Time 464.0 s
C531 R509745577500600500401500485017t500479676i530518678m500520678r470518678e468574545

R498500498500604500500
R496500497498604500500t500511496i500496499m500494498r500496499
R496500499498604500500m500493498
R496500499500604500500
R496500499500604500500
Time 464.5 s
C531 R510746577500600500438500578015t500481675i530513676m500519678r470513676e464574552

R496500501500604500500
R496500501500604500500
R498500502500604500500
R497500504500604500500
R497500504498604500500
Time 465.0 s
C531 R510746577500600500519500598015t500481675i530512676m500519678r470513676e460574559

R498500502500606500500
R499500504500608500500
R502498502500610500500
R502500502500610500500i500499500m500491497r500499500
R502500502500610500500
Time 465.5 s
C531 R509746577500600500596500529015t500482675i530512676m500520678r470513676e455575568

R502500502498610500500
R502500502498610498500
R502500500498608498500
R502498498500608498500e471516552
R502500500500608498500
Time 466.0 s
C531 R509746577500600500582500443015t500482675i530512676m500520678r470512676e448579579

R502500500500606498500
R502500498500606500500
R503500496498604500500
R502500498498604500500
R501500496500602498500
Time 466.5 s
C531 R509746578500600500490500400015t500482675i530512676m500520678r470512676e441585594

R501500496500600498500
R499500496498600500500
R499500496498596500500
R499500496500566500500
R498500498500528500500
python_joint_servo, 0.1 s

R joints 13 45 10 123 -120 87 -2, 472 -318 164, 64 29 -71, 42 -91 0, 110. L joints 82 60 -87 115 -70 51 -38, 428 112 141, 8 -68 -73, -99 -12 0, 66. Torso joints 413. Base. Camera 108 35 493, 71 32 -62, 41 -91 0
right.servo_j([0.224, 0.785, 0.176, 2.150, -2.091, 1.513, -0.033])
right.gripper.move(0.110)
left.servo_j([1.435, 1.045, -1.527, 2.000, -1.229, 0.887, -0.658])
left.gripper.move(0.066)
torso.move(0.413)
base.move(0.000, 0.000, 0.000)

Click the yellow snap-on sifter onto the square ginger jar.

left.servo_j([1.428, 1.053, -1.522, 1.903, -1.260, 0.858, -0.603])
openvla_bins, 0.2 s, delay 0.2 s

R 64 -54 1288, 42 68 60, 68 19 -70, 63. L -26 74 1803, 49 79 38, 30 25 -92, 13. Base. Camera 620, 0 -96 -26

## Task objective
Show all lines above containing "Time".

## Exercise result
Time 464.0 s
Time 464.5 s
Time 465.0 s
Time 465.5 s
Time 466.0 s
Time 466.5 s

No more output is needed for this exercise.